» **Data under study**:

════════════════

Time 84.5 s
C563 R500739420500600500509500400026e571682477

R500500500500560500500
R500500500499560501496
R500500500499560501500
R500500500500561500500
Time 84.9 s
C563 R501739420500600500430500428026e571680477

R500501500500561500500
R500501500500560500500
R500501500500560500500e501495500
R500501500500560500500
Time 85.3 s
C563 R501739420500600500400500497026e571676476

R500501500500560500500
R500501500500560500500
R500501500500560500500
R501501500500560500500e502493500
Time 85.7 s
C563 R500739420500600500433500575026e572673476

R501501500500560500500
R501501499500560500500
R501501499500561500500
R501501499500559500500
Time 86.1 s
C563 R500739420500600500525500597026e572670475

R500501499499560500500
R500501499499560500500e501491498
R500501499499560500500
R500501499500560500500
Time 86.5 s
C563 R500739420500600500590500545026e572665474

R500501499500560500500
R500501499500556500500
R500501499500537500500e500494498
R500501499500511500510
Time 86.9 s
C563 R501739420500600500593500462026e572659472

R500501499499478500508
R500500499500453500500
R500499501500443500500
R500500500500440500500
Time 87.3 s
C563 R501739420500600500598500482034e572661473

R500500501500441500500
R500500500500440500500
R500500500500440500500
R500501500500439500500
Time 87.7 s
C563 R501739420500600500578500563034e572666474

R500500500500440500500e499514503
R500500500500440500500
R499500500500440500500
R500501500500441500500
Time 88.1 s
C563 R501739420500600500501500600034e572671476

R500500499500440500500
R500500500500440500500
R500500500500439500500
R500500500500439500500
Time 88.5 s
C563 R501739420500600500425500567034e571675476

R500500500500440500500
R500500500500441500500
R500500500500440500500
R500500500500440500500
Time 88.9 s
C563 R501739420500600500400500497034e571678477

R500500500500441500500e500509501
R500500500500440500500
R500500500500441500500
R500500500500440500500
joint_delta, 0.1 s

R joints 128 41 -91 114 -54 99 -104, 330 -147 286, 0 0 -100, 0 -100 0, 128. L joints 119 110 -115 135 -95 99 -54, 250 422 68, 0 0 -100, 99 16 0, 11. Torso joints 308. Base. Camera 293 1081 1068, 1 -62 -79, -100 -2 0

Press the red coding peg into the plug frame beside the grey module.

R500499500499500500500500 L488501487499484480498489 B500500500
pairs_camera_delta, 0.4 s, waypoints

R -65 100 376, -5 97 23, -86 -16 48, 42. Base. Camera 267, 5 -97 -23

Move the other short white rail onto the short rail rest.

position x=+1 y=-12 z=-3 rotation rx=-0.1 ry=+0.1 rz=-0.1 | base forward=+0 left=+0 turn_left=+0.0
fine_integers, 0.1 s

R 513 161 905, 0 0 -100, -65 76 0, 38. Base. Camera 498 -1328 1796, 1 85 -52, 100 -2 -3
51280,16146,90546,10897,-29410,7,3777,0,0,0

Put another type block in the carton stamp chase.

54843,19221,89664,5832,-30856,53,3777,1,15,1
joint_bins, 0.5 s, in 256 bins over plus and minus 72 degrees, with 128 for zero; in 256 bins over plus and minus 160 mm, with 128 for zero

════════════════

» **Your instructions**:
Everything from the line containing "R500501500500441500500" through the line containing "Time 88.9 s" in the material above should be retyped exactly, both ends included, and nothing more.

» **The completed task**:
R500501500500441500500
Time 88.1 s
C563 R501739420500600500501500600034e572671476

R500500499500440500500
R500500500500440500500
R500500500500439500500
R500500500500439500500
Time 88.5 s
C563 R501739420500600500425500567034e571675476

R500500500500440500500
R500500500500441500500
R500500500500440500500
R500500500500440500500
Time 88.9 s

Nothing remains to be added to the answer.